28. In IPL, there are 153 matches played, every two team played one match with each other. The number

of teams participating in the championship is:

(a) 18 (b) 35 (c) 20 (d) 19 (e) 16

29. Calculate the number of diagonals which can be drawn in a hexagon?

(a) 15 (b) 9 (c) 7 (d) 12 (e) 13

30. If there are two brothers among a group of 20 people. Calculate the number of ways in which the

group can be arranged in a line so that they are always together?
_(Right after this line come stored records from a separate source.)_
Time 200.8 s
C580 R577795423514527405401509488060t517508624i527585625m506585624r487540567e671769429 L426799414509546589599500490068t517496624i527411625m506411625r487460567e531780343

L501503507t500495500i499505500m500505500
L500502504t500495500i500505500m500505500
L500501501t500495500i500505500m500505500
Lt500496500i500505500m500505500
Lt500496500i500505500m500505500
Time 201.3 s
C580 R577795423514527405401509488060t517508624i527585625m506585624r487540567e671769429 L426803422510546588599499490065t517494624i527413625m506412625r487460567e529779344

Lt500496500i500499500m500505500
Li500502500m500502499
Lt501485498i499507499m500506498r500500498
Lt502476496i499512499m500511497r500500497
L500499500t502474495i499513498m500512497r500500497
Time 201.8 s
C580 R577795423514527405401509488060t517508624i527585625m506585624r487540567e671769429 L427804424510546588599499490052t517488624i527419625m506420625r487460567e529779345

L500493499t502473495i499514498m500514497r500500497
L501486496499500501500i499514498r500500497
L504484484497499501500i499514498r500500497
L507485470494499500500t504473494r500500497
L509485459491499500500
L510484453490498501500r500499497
(a) 18! (b)18!*1! (c) 3*18! (d) 18! / 3! (e) 19! * 2

31. In how many different ways the word‘ REPEAT‘ be arranged such that first and last position is held

by R and T respectively?

(a) 24 ways (b) 120 ways (c) 60 ways (d) 40 ways (e) NOT

32. Calculate the number of ways in which 6 yellow balls and 6 red balls be arranged, such that each

color group is always together?

(a) 12! (b) 10!*2 (c) 2!*6!*6! (d) 15! (e) 12!*18!

33. Calculate the number of 5 digit positive numbers, sum of whose digits is odd.

(a) 45000 (b) 23000 (c) 41000 (d) 13000 (e) 35000

34. How many alphabets need to be there in a language if one were to make 1 million distinct 3 digit

initials using the alphabets of the language?

(a) 1000 (b) 10 (c) 1500 (d) 100 (e) NOT

35. When four dice are rolled simultaneously, in how many outcomes will atleast one of the dice shows

3?

(a) 120 (b) 24 (c) 671 (d) 501 (e) 162

36. How many words can be formed by using all letters of the word ‗INHIBITION‘ so that vowels

always come together?

(a) 10! (b) 3600 (c) 7200 (d)1800 (e) NOT

37. From a group of 7 men and 6 women, five persons are to be selected to form a committee so that at

least 3 men are there on the committee. In how many ways can it be done?

(a) 120 (b) 150 (c) 140 (d) 105 (e) NOT

38. How many 3 digit can be formed from the digits 2, 4, 6, 8, 5, 7 and 1 which are divisible by 5 and

none of the digits is repeated?

(a) 120 (b) 200 (c) 250 (d) 40 (e)30

39. Out of 7 consonants and 4 vowels, how many words of 3 consonants and 2 vowels can be formed?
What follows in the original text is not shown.